The Figurative Filter

December 2, 2021 - December 31, 2021 The Figurative Filter: December 2, 2021 - December 31, 2021

The Figurative Filter” brings together a new generation of artists who represent the body in radical ways to tell stories and explore vital social concerns.   Pushing the notion of what figurative painting can be, the bodies they depict may be fragmented, morphed, merged, and remade but never completely cohesive. They may also be fluid and non-gendered; drawn from life experience, or simply formed from the paint itself.

 Quickly gaining nationwide attention for her unique and fresh style, Ash Almonte uses references to abstract expressionism and combines it with a layered figurative aesthetic. Fueled by a desire to create, Almonte began experimenting, using anything she could find to turn into a spontaneous work of art.

As a post-revolutionary Cuban born artist, Carlos Gamez de Francisco paints a bright distorted reality in which he demystifies classical beauty and presents it as more of a natural process in its natural form.
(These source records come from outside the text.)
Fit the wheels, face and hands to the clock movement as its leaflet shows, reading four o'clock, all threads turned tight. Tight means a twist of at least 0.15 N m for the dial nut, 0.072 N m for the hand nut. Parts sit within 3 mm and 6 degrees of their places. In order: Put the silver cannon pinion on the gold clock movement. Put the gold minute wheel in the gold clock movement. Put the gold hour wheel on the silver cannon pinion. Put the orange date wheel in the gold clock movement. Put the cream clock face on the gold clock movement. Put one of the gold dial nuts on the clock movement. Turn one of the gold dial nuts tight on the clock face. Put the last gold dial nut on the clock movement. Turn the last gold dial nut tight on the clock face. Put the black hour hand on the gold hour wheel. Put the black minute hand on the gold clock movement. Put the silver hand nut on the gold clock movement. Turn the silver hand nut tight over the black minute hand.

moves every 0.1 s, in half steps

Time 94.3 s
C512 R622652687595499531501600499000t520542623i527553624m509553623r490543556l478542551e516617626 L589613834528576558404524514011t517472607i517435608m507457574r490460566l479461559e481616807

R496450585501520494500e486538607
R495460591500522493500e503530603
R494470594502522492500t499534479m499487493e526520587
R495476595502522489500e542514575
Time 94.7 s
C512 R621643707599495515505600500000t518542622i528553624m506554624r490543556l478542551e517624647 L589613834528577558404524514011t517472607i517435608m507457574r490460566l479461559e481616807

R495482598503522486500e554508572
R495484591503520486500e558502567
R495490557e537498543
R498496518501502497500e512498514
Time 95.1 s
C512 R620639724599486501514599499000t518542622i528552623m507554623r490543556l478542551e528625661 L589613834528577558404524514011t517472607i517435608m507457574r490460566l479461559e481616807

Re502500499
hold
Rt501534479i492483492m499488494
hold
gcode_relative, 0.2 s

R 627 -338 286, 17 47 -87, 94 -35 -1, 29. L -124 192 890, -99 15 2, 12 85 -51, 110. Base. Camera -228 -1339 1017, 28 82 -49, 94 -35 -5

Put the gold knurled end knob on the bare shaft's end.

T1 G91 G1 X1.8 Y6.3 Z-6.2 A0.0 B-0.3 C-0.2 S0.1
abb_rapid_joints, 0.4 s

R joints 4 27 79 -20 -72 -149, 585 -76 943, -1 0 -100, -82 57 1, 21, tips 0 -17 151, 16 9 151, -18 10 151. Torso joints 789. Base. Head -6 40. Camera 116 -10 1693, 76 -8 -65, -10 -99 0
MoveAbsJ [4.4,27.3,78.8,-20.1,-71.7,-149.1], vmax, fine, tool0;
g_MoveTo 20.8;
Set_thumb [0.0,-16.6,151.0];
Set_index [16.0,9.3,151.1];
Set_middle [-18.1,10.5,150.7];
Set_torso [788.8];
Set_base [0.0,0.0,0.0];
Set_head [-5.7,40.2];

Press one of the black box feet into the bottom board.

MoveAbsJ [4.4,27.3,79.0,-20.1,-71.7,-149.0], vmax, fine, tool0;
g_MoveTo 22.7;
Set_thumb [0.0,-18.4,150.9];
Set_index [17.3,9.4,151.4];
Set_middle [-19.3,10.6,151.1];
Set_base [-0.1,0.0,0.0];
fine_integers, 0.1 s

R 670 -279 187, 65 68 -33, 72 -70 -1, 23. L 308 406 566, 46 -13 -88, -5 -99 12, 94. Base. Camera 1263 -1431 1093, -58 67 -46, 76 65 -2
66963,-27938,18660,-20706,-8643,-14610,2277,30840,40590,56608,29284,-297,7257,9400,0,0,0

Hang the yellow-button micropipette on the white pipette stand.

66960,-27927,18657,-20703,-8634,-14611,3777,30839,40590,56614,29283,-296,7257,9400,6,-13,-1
The figures in his portraiture-style artworks are superimposed and manipulated through the artist’s own experiences of historical figures and events.

Faceless figures in raincoats maneuver through deconstructed color-field backgrounds. Working with a selective palette and controlled lighting, Sebastian Montenegro-Riffo reveals the intent of his work through veils of lucid colors and mysterious forms. The ensuing works refer frankly to socio-cultural icons that shape a subconscious discourse. Absence paradoxically presents clear criticism of current social mores. Through pictorial allegories, the paintings provoke the need to discern new meaning and awaken the tacit human condition of free will.

Peter Colbert's traditional figurative paintings exhibit a whimsical, yet mysterious sense of wander. He portrays the figures in his works with his or her back toward the viewer, allowing the viewer to vicariously experience the figure’s perspective of the surroundings and his or her emotional state. While the subject’s pose invites the viewer into the scene, each painting creates a new adventure.